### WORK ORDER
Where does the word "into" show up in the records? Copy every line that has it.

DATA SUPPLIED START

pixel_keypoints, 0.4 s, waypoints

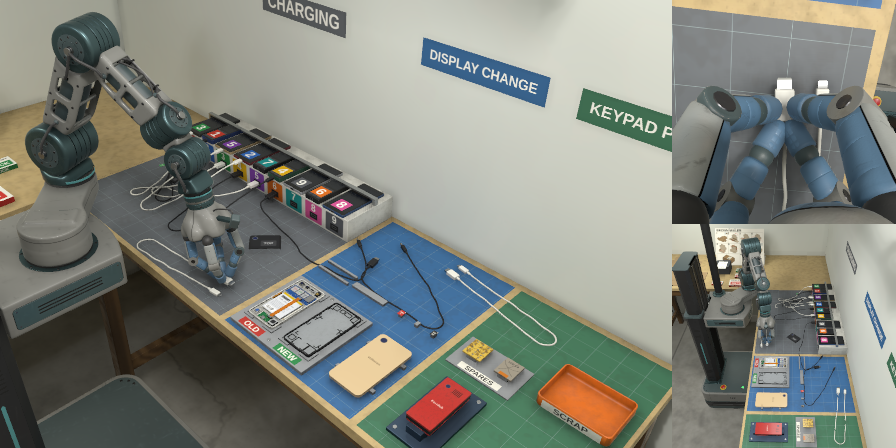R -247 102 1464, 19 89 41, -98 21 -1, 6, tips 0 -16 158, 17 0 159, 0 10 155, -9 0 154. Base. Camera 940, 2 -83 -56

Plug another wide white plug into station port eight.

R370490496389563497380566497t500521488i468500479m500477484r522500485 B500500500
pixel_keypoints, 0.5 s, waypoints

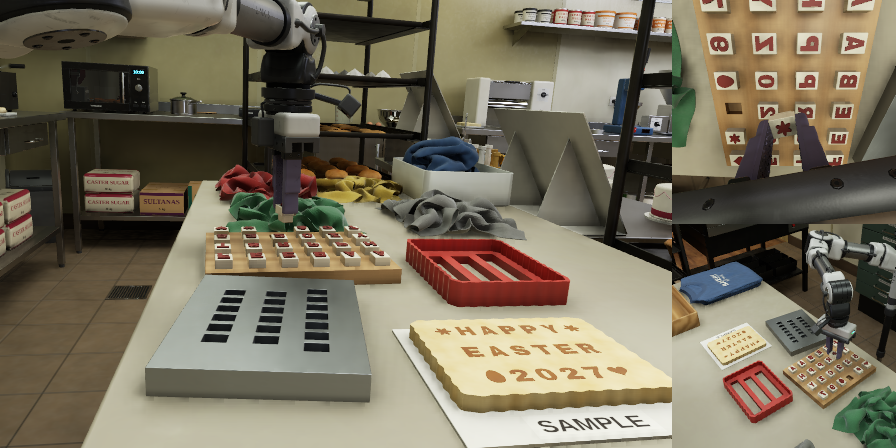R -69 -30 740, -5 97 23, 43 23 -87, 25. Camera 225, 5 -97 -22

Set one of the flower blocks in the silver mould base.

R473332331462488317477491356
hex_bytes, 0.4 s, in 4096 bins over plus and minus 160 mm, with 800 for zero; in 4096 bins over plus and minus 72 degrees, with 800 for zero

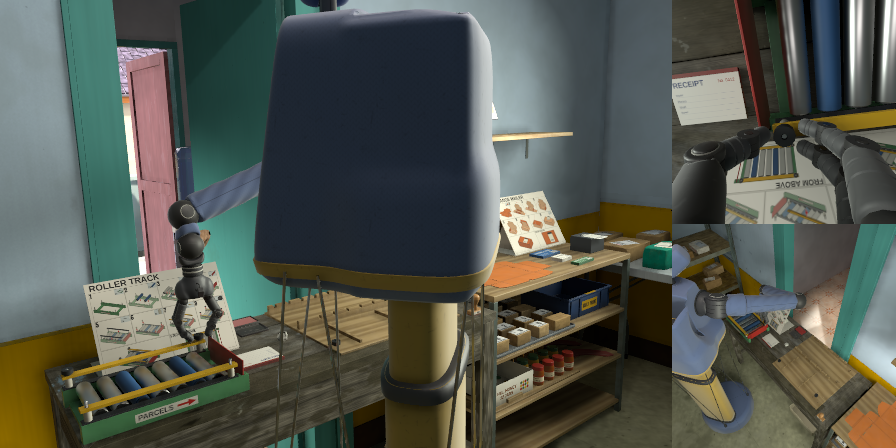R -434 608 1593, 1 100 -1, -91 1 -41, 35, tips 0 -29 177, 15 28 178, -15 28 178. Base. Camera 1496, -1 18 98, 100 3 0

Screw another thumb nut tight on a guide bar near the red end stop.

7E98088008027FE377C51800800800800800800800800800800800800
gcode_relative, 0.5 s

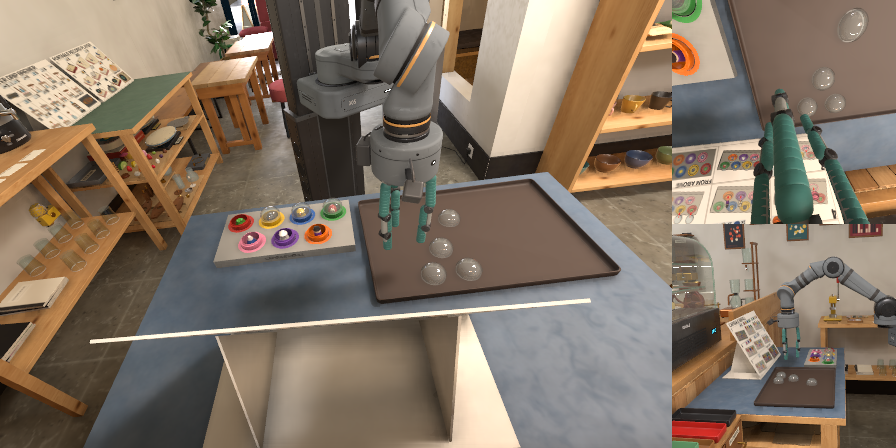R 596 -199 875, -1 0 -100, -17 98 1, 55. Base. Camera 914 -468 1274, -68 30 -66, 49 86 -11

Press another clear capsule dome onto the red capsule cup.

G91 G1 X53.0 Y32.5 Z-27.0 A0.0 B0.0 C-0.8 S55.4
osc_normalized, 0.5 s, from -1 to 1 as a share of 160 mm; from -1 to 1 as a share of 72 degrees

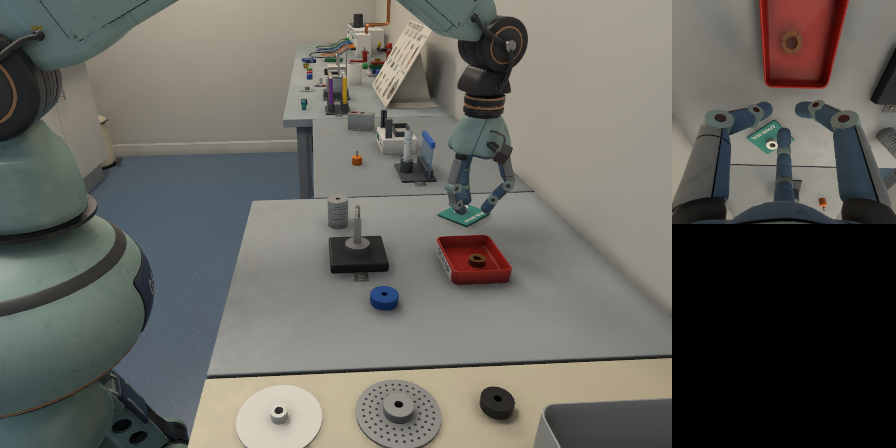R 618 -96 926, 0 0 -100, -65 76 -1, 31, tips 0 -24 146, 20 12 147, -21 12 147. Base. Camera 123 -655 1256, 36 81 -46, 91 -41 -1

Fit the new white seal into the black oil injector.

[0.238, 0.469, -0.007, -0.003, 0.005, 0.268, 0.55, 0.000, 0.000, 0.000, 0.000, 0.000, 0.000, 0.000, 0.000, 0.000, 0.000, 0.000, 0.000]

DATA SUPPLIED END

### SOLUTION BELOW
Plug another wide white plug into station port eight.
Fit the new white seal into the black oil injector.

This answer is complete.